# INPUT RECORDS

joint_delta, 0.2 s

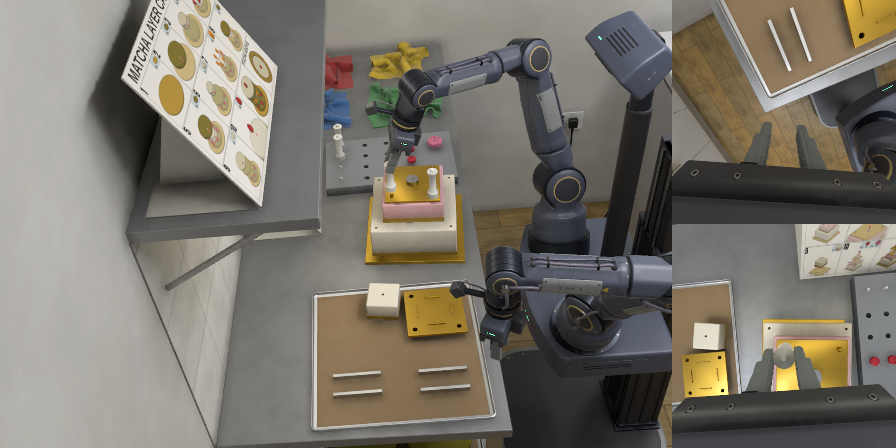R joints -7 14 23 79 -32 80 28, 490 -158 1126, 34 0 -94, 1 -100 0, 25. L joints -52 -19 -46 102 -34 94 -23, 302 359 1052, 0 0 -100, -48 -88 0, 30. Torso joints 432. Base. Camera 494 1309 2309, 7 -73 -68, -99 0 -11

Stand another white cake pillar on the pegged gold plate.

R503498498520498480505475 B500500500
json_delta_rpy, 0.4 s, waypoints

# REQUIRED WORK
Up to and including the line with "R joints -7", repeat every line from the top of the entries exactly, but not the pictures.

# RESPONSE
joint_delta, 0.2 s

R joints -7 14 23 79 -32 80 28, 490 -158 1126, 34 0 -94, 1 -100 0, 25. L joints -52 -19 -46 102 -34 94 -23, 302 359 1052, 0 0 -100, -48 -88 0, 30. Torso joints 432. Base. Camera 494 1309 2309, 7 -73 -68, -99 0 -11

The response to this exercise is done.